Но вот однажды Карл Гомза подцепил в центральной аллее двух хорватских прачек лет восемнадцати; ходят слухи, что у хорваток почти нет того, что в переизбытке имеется у девиц из Иглау, а именно нижних юбок; говорят, что хорватки не носят под платьем ничего, кроме собственного теплого молодого тела; несмотря на это, я не испытывал вожделения к юным прачкам. Возможно, мне мешала «сифилисобоязнь»(подхваченная еще в те дни, когда я был вольноопределяющимся); тем более что завербованные Карлом кадры не вызывали такого доверия, как девицы из Иглау. Одним словом, я бросил на произвол судьбы в Пратере соблазнителя женских сердец Гомзу с двумя «хомутами на шее»; сие определение я сообщил Карлу, когда мы с ним опять встретились, и он громко хохотал. А перед этим развлекался втроем в остановившейся с помощью Пейцодера гондоле «гигантского колеса». Я же покинул площадь с балаганами, взобрался на насыпь, возвышавшуюся над своего рода свалкой, куда свозили все пратерские отходы. За насыпью расстилались еще по-летнему зеленые луга; оглянувшись назад, я увидел пратерские балаганы, а немного поодаль — серолиловые доходные дома, над крышами которых полыхала западная часть небосклона; медленно расстававшаяся с этим ветреным днем — дул сирокко, — она полыхала таким зловещим пламенем, словно то был отблеск невиданных пожаров; памятник Тегеттхоффу, свидетелю заката блистательной монархии, казался отсюда составной частью увеселительного парка, одним из аттракционов наподобие карусели Калафати или балагана с самой высокой женщиной в мире. Сейчас этот аттракцион — пратерский адмирал — стоял столь же неподвижно, как «гигантское колесо», но «гигантское колесо» остановилось не в результате трюков господина Пейцодера, не из-за того, что Карл устроил «хорватскую оргию» в верхней гондоле (время еще не подошло), просто-напросто в пору ужина в Пратере на полчаса замирала вся жизнь. Толпа между балаганами поредела, колесо с гондолами, «русские горы» и карусель пустовали, даже оркестрион прервал на время свою бесконечную музыкальную канитель (не звучали ни вальсы Ланнера[295], ни вальсы Штрауса).
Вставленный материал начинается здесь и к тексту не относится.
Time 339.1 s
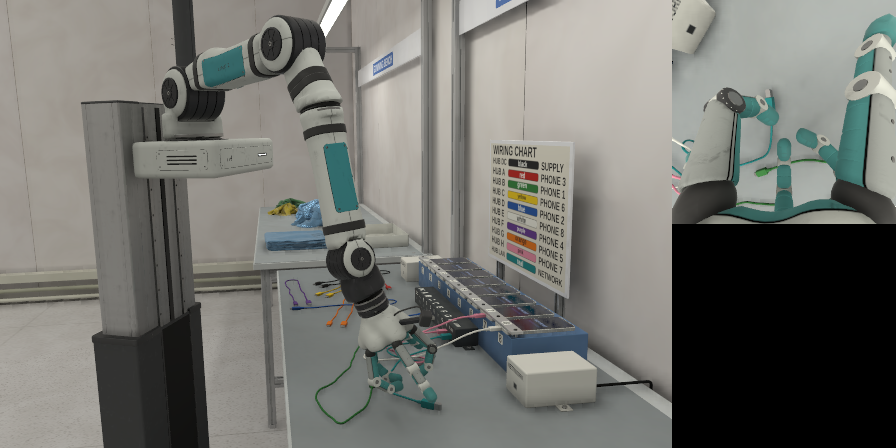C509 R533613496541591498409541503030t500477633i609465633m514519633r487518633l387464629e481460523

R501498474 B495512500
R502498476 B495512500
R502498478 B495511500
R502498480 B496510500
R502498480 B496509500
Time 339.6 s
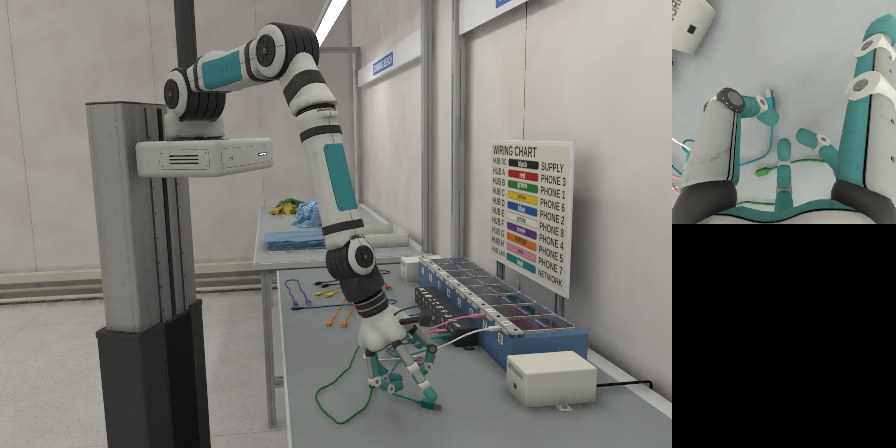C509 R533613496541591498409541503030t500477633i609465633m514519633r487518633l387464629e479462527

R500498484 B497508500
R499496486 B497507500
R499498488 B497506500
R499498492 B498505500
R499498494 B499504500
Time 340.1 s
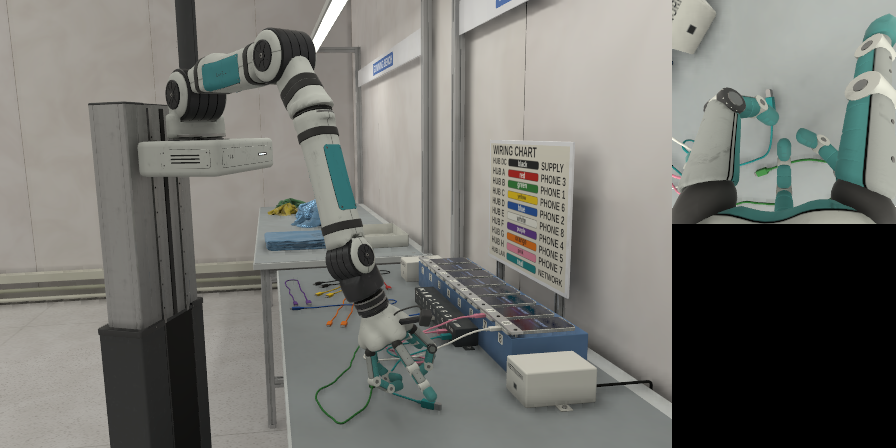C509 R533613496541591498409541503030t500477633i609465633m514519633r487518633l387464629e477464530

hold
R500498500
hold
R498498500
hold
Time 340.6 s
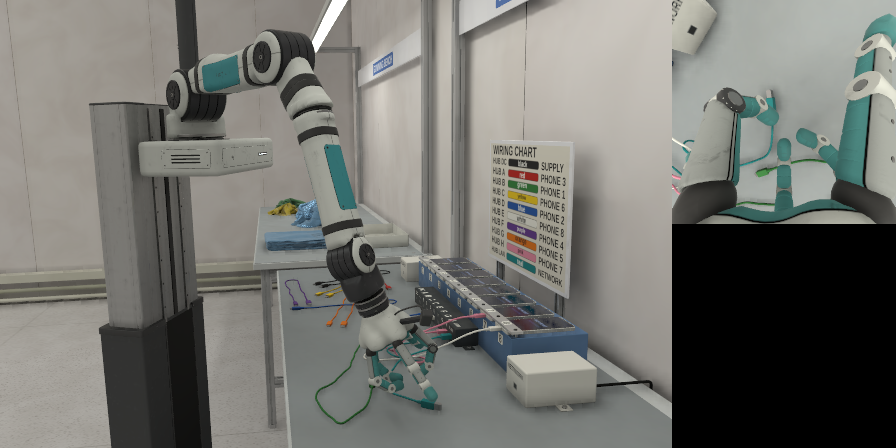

И только одна фигура двигалась не переставая…
Передо мной был форт Иностранного легиона, который представлял собой часть «туннеля ужасов», так сказать один из его аксессуаров. И вот этот аксессуар (с задней голой стороны, не предназначенной для публики, не так уж тщательно отделанной) венчался плоской крышей. А на крыше судорожно двигался, ходил взад и вперед (по рельсам) часовой. Заводная кукла была обряжена в форму легионера, в светло-голубую фуражку Légion étrangère[296] и в бурнус, как на гогеновском спаги Фариде Гогамеле (с оригиналом этой картины я еще не был знаком в то время), только бурнус заводной куклы был не белый, а темно-красный.
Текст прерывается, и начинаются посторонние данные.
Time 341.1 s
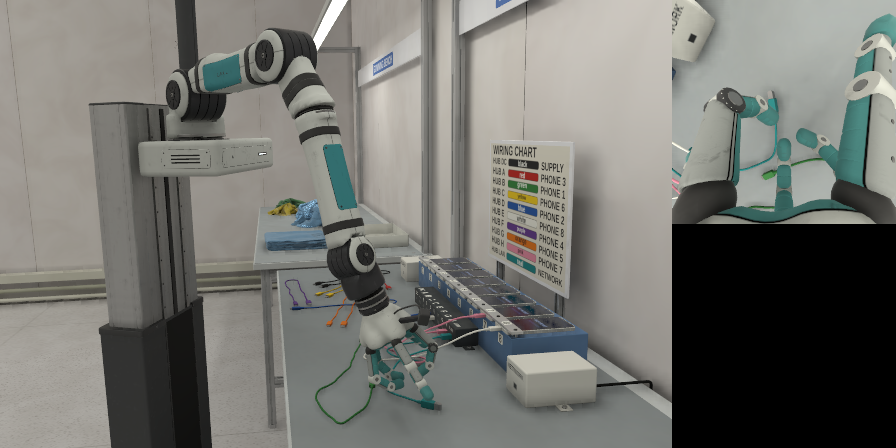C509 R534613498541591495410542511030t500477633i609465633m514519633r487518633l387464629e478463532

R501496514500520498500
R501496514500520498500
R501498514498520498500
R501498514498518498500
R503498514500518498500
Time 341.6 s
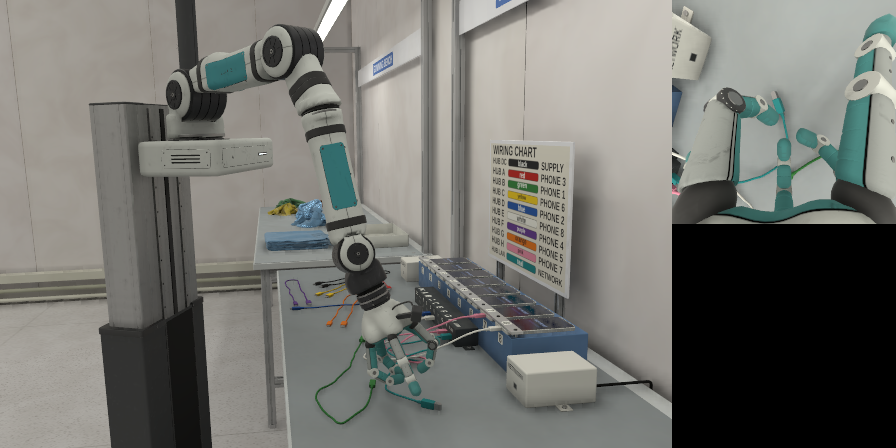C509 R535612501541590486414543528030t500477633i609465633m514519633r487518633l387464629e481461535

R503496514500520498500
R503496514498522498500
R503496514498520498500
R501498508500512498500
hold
Если бы я подошел к входу «нового туннеля ужасов» со стороны главной площади Пратера, я бы никогда в жизни не заметил «часового». Своим зрячим глазом я увидел робота как раз в ту секунду, когда он, добравшись до конца рельсов и взмахнув красной накидкой (ей-богу, совсем как живой), повернул назад — при этом корпус куклы неестественно накренился, словно заводной механизм заело, но потом робот опять выпрямился и двинулся дальше по направлению к адмиралу Тегеттхоффу.
Дойдя до противоположного конца рельсов, робот в форме солдата Иностранного легиона, опять сделал полный поворот и, элегантно взмахнув бурнусом, пошатнулся… но тут же как ни в чем не бывало, подрагивая, двинулся прямо в ту сторону, где находился я.
ТО БЫЛА СМЕРТЬ В ФОРМЕ СОЛДАТА ИНОСТРАННОГО ЛЕГИОНА.
Может быть, скелет купили в больнице для бедняков. Может быть, это был скелет одного из тех раненых — их были миллионы, — который сдох уже после войны от войны. Теперь он в яркой форме стража передвигался над пустыней, его тщательно очищенные от плоти кости соединили пружинками, снабдили шарикоподшипниками, электрическими проводами; и получился исправно работающий механизм.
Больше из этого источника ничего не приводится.